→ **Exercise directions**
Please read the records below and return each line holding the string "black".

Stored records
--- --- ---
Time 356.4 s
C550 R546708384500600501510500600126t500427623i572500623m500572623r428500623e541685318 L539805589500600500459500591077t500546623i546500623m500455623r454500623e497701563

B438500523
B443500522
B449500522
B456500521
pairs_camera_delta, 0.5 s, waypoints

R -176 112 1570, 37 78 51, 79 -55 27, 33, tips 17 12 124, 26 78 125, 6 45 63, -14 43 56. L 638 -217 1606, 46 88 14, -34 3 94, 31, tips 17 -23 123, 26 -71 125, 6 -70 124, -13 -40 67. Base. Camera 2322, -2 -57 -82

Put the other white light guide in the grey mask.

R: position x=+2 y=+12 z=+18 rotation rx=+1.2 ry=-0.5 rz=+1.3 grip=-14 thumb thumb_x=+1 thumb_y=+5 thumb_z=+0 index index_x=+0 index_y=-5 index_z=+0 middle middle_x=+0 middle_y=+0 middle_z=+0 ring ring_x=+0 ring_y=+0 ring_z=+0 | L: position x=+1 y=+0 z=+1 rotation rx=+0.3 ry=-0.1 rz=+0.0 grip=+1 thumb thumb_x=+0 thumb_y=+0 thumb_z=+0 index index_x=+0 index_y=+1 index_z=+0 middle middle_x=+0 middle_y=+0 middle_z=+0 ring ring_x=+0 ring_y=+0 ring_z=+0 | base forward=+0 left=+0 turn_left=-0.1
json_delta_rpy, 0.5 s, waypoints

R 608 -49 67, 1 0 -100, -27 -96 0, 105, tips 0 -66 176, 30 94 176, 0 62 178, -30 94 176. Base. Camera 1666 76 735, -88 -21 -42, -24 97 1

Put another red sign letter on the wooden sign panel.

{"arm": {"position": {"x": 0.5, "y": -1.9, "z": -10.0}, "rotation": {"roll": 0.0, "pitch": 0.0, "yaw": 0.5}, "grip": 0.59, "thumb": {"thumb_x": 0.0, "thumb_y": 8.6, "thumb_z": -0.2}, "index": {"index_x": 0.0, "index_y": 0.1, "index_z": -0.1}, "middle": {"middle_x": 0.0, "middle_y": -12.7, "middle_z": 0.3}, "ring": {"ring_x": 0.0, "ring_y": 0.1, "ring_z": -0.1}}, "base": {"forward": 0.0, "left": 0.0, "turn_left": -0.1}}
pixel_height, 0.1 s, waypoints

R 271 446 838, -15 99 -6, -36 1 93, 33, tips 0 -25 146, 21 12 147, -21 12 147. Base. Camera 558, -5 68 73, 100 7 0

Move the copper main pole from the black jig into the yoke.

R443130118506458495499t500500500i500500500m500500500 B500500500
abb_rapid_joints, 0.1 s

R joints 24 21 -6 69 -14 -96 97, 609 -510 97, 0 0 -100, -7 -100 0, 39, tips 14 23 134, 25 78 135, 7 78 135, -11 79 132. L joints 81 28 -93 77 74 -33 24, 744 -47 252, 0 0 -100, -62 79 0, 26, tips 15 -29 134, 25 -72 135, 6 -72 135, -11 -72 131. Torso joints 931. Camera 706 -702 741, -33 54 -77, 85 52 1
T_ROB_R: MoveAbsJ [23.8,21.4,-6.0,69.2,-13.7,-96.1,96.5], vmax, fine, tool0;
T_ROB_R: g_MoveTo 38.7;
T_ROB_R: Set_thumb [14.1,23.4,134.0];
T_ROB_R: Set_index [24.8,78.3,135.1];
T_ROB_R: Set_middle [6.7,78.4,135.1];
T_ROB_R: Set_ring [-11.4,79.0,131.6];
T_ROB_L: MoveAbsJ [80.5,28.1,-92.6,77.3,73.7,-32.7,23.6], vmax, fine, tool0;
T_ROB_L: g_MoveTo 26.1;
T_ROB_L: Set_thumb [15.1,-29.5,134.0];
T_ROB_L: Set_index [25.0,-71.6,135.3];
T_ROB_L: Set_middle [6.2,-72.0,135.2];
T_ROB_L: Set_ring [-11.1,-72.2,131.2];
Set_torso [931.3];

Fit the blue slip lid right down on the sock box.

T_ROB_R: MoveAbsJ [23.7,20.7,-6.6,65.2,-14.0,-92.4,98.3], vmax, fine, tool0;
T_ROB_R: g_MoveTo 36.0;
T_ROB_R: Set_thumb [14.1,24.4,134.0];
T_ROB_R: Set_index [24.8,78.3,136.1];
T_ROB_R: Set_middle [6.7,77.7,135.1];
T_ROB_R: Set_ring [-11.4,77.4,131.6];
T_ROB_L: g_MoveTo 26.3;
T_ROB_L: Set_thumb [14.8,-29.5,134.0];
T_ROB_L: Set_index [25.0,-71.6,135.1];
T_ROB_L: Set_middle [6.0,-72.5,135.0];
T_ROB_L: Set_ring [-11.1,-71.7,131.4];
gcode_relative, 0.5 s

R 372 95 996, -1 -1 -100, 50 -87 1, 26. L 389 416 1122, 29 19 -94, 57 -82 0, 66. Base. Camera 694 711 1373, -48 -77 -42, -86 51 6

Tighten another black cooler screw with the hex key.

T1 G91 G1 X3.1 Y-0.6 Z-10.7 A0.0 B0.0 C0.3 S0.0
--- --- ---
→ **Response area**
Move the copper main pole from the black jig into the yoke.
Tighten another black cooler screw with the hex key.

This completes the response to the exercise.